I was doing my weekly grocery shopping this past weekend, and stopped in the juice aisle to pick up some grape juice (my favorite). Since I’m a sucker for bold packaging, I couldn’t help but notice a new product, Welch’s AquaJuice, next to me. I took a second to make sense of the label’s contents, and quickly came to the conclusion that they were selling a half-water-half-juice product for the same price per ounce as real juice. I instantly, and almost reflexively, scoffed. But then I second-guessed myself. I thought, “There’s no way they’re actually asking us to pay the same price for watered-down juice. There must be something more to it.” I grabbed a bottle, inspected it more carefuly, and sadly confirmed my initial conclusion. Okay, in fairness, they have added some vitamin C. But that doesn’t substantially change the fact that they really are asking us to pay the same amount for half as much product.
I can imagine the conversations in the board room that resulted in the making of AquaJuice. I’m sure it started as a throwaway comment that was somewhere between a pipe dream and a joke.
“Wouldn’t it be great for our profit margin if we could get people to pay us twice as much money for the same amount of juice?”
“Well, what about the same amount for half as much juice…that’s just as good, right?”

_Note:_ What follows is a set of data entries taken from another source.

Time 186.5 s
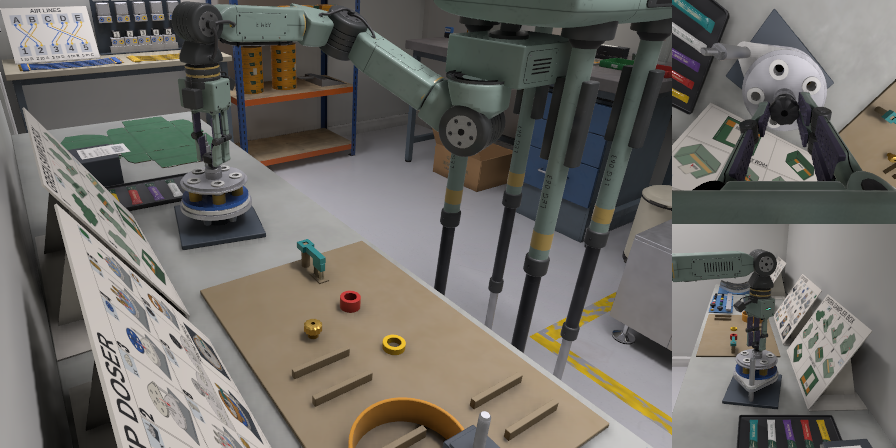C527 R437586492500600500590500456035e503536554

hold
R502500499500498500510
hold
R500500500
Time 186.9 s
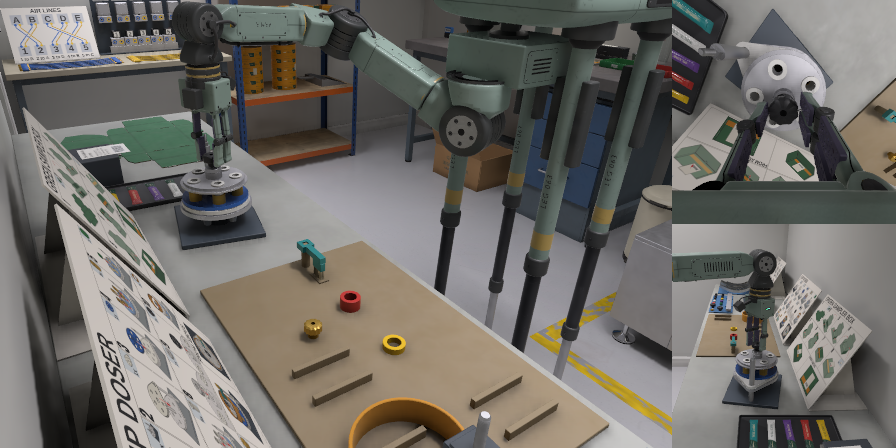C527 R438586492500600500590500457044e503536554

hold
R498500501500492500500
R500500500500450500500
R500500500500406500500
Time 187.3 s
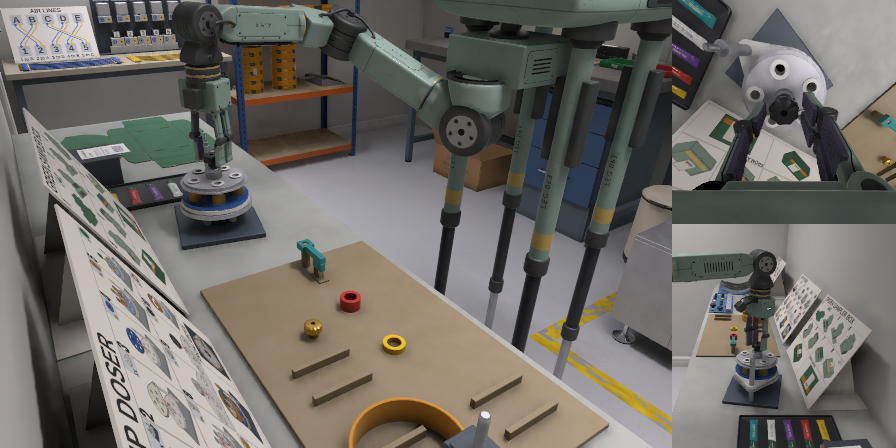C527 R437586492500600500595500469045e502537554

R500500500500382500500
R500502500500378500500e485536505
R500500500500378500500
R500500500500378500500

I don’t see how anyone could fall for this gimmick…except I always underestimate the stupidity of the average person. If you really want a 50/50 juice and water mix (for the kids or whatever), can’t you just spend your $2.99 on a half gallon of actual juice and mix it yourself? Then you have a gallon for the same price that Welch’s wants you to pay for a mere 52 oz. I suppose the target customers for this product are those people who feel that the convenience is worth the extra price per ounce, even if it’s more than twice as much. I understand that logic at some level; hell, that’s why I buy shredded cheese. But the AquaJuice premium isn’t justifiable, since diluting your own juice is pretty brain-dead easy—compared with grating cheese, anyway.
It’s not just their attempt to market this stupid product that bothers me. It’s the shameless audacity of it. In the past, companies that wanted to cheat customers by stretching their products with water, sawdust, or whatnot would at least have the decency to hide it. Sure, that’s morally wrong in and of itself, but at least you’re not insulting the consumers’ intelligence on top of it. This approach not only presumes that you can trick people into geting less for their money, but that you can convince them that it’s a good idea to do it on purpose.
I always thought the bottled water industry was the epitome of cashing in on the public’s gullibility. I mean, getting folks to pay a dollar or more a bottle for tap water is pure evil genius. But I’m starting to think this juice bullshit has even that racket beat.